Here is the full story in her own words:
“I’m 30s F and caused a major blowup in my family and now none of them are talking to me. For background, my hometown is tiny (500pop) and when I went 2 hrs away to ‘the city’ (15,000pop) for college, I loved it. I ended up staying after graduation, got married, and am happy here for a decade. I visit my home town every few weeks or so, call/text my family near daily, and thought we were all good. My family’s pretty small. Just my brother, mom, step dad, dad, step mom, and an aunt and uncle (mom’s siblings, never married, no kids). My mother’s grandparents moved to my home town when I was in high school and were just down the street from us. My family has always been pretty drama free (aside from my parent’s divorce when I was a kid) and we’ve been happy. The step-parents were blended in perfectly and we share holidays and celebrations together. We’re all super close and just the perfect little group.

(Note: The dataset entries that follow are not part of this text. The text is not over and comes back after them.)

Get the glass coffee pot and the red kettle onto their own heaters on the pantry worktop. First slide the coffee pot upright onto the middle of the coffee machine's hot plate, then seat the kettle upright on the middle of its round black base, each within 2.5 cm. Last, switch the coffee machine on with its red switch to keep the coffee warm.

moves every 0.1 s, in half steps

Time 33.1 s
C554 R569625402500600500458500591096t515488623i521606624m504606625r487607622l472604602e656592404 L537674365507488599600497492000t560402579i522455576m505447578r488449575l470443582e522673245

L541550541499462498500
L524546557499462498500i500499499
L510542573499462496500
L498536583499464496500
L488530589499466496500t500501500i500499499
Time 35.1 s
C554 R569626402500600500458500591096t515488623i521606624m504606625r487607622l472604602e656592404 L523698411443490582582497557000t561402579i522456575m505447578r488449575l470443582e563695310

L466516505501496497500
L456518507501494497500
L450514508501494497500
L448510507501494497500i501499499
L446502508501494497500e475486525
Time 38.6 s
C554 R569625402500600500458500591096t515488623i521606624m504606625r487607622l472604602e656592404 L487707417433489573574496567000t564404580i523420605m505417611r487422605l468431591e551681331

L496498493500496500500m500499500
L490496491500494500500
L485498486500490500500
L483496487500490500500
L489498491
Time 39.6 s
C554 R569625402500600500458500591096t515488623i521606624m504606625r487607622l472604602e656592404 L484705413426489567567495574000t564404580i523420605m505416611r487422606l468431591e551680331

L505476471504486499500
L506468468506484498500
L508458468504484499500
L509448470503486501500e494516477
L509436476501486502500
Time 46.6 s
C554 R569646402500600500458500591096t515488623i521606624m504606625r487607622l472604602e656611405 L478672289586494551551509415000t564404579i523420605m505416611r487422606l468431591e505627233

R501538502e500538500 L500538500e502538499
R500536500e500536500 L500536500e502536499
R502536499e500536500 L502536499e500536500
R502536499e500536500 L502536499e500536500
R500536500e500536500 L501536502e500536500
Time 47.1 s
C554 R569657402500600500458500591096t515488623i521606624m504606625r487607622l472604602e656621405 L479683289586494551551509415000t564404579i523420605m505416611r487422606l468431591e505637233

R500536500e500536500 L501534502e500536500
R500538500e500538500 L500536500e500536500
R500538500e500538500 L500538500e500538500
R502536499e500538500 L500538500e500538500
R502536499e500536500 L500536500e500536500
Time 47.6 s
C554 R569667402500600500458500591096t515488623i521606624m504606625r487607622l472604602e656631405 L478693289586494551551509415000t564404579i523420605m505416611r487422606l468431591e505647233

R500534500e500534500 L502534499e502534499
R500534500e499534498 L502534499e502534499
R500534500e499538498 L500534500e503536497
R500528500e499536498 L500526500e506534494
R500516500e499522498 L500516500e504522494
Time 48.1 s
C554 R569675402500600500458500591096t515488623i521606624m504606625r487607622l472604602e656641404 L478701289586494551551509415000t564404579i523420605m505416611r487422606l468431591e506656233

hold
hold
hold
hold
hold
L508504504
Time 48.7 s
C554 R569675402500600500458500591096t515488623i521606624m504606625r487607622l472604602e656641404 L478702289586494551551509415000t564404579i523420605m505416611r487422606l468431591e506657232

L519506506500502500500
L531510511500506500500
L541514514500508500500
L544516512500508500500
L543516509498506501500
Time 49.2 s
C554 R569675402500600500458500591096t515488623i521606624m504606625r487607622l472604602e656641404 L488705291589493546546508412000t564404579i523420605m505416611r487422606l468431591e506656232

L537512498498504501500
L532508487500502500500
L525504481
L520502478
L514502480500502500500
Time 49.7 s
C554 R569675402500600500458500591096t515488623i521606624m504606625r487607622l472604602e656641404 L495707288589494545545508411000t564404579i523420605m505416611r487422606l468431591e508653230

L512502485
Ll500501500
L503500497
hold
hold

“Ever since I moved away, the topic of ‘when am I moving back?’ is constant, and I’ve always laughed it off. My home town has nothing. You have to drive 30 minutes for milk and bread. 60-90 minute one-way commutes to work. And floods shut down the main road every Easter. I love the town, but I love here more. I have parks, stores, community events, a library! The ‘city’ is great. My family grumbles that I need to move back, but I refuse. I’ve been trying to encourage them to come here, especially since it’s not an hour drive to the nearest medical facility.
“Now to the meat and potatoes: both my grandparents passed over COVID times. They were both old and their health had been failing for a while so it was only a matter of time. Thankfully they didn’t catch it, but it made visiting them impossible and we survived mostly through FaceTime. They both passed in their sleep months apart. Both were cremated and kept securely under the kitchen sink for safe keeping while the pandemic blew over. That was 2021.
“Well, I just found out my family held a funeral for them and scattered the ashes in my uncle’s maple grove over the summer. No one said a word to me about it. I’ve visited numerous times before and after and not one word. I only found out because my great uncle from California posted on Facebook a few weeks ago that he is entering hospice and was so thankful his health stayed strong enough for him to see his little sister (my grandma) to her final resting place. I was confused and called my mom. She was all ‘Yeah, the funeral we had in July, remember?’ Ya’ll, I visited them for the 4th of July. They did the funeral the 8th. Not a word about it to me. They had planned this for months. Long enough to arrange for my infirm great uncle to be brought over from the other side of the country. Apparently, they talked about it ‘all the time’.
“Everyone is convinced I was at the funeral. They SWEAR I was there. I can prove I wasn’t because Google’s got my location history. My hubby is baffled because he was supposedly there, too, but he had to work every weekend in June and July. Time clock doesn’t lie. My family straight up forgot about me. I’m hurt. I’m sad. And they’re pissed at me ‘for lying’. They think I’m causing drama over nothing. Nothing I say can convince them I wasn’t there. My family is united in this. And they’ve all put me ‘on read’ until I admit I’m wrong. They think I’ve gone nuts. Either there’s a doppelganger of me attending events, or my family doesn’t want to admit they screwed up. I’m not backing down.
“Thanksgiving is coming up, and my family’s been vague posting on Facebook about ‘forgetful kids’ and mental health. It’s so freaking weird and I don’t know if I’m in bizzaro world or what’s going on. My mom’s best friend reached out and said I should just admit I was wrong and apologize, that I’m causing my mom so much unnecessary stress. I asked her if she’s checked everyone’s home for CO2. She hung up on me. (We checked our CO2, and our testers are running just fine.) I have reached out to a few people in my home town to check in on my folks, and they all say they’re fine. I even spoke with the local volunteer fire fighter group to see if they could check for gas leaks. Not sure if they were able to.
“I don’t know what to do. I’ve shown them the proof I wasn’t there, but they know I’m tech savvy and just assume I’ve Photoshopped it. Hubby says we need a break, and we’re going to be staying home this holiday season.”